The Earl mocked the popular superstition and his wife's foreboding vision. He inscribed on a tower which he built at the Abbey of Deir, this defiant motto -
"They have said; what say they, let them say."
He seems to have regarded his munificent foundation of Marischal College in Aberdeen, with its principal and four professors of philosophy, whom he richly endowed, as a sort of salve to his conscience for the church lands which he had acquired. He founded this College immediately after he had become possessed of the Lordship of Altrie, with the Cistercian temporalities, and he repeated the same legend that he had inscribed on the Abbey tower, on the walls of his new college. The riches and grandeur of the house of Keith-Marischal probably appeared to the Earl to be as firmly established as the Castle of Dunottar on its lofty rock beetling above the North sea.
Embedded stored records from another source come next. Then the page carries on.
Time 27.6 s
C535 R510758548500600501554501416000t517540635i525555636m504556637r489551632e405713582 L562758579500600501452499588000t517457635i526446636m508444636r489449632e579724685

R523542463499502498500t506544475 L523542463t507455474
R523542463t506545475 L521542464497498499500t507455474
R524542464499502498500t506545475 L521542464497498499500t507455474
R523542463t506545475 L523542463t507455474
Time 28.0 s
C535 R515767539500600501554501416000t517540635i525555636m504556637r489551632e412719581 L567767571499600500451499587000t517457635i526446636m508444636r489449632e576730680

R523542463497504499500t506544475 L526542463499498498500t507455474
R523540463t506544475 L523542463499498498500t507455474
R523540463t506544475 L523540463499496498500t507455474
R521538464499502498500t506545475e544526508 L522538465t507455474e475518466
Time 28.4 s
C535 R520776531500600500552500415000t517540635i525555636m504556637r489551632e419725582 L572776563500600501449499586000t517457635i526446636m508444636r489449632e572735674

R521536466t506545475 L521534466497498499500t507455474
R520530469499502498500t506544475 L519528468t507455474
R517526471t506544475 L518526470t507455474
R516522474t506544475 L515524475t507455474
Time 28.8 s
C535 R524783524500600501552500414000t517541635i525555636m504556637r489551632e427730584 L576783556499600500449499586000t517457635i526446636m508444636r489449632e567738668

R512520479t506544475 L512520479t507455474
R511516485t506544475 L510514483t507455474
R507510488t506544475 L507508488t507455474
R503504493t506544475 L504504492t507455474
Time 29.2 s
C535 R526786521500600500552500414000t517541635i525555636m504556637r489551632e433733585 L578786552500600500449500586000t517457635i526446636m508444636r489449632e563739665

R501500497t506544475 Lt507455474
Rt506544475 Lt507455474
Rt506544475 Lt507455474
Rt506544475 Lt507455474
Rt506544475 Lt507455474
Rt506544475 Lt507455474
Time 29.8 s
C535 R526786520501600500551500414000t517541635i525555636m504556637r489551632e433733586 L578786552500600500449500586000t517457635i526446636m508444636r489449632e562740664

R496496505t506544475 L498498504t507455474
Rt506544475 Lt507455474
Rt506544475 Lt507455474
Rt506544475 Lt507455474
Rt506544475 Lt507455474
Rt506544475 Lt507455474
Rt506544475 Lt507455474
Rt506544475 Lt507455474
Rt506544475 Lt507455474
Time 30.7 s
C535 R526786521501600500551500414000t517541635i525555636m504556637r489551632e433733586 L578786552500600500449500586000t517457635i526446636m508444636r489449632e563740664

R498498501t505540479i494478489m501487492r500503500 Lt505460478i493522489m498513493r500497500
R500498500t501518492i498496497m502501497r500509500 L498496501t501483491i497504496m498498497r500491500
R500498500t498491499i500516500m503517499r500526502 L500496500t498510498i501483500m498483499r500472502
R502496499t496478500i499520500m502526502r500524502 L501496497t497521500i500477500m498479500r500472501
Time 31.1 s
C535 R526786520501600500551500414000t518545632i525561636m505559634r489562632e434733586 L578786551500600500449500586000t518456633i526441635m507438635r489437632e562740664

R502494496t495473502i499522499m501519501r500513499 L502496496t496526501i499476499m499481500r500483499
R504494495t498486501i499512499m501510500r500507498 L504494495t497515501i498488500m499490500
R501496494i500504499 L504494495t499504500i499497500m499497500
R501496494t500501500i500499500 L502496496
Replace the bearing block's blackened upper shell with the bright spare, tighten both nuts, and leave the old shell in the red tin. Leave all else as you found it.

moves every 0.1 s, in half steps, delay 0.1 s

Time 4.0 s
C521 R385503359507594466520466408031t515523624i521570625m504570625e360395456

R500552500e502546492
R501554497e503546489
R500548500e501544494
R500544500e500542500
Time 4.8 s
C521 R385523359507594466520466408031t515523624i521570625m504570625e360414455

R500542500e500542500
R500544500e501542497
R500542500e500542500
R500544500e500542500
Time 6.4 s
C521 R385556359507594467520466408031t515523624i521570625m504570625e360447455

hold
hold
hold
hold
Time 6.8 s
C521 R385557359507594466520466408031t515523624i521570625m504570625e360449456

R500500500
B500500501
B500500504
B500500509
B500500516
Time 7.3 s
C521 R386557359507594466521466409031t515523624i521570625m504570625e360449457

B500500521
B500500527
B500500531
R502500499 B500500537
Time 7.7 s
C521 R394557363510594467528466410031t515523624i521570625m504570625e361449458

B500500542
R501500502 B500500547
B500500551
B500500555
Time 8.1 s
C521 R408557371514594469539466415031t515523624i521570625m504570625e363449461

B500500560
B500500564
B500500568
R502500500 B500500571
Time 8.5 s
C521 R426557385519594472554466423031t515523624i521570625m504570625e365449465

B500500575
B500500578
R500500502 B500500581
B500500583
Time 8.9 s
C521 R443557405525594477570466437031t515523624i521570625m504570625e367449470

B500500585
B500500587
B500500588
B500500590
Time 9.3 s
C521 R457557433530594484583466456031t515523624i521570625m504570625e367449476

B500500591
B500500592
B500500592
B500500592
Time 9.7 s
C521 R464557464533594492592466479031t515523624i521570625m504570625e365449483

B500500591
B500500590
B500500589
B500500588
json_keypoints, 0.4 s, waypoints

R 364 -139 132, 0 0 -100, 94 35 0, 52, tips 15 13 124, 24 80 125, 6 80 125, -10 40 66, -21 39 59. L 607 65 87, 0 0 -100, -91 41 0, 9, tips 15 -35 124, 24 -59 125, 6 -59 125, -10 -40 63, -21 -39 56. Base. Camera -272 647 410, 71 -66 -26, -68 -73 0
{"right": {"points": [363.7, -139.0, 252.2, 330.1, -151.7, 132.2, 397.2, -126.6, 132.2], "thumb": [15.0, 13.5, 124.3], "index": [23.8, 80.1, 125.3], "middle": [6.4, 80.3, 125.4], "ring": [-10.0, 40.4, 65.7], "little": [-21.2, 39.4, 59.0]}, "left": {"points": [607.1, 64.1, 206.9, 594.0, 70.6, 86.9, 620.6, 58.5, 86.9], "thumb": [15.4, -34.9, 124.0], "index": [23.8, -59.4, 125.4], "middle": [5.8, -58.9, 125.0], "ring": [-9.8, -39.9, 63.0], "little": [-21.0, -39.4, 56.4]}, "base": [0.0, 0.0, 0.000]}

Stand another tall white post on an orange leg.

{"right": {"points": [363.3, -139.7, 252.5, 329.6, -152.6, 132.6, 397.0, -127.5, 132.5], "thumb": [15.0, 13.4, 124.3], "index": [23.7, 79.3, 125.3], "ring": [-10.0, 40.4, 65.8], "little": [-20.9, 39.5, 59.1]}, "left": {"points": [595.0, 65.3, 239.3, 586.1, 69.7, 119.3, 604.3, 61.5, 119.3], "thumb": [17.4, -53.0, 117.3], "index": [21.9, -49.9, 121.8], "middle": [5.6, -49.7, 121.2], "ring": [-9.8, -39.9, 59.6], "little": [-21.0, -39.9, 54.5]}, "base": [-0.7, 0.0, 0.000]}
What would he have thought if he could have foreseen that in little more than ninety years from the time of his death, his descendants would be deprived of their lands and titles, and were to be wandering exiles in a foreign country; and that in somewhat more than half a century later, the last male descendant of the Earls Marischal was to close his long lingering existence in the service of a German Prince, leaving behind him no direct heir male of his illustrious family to claim even the empty honour of representing the house of Marischal; while the ancient and strong fortress of Dunottar should stand roofless and grass-grown, and, except as a melancholy landmark to the ships sailing beneath its walls, might as well be crumbled beneath the waves that beat against the cliff on which it is reared. - Sir Bernard Burke's Vicissitudes of Families.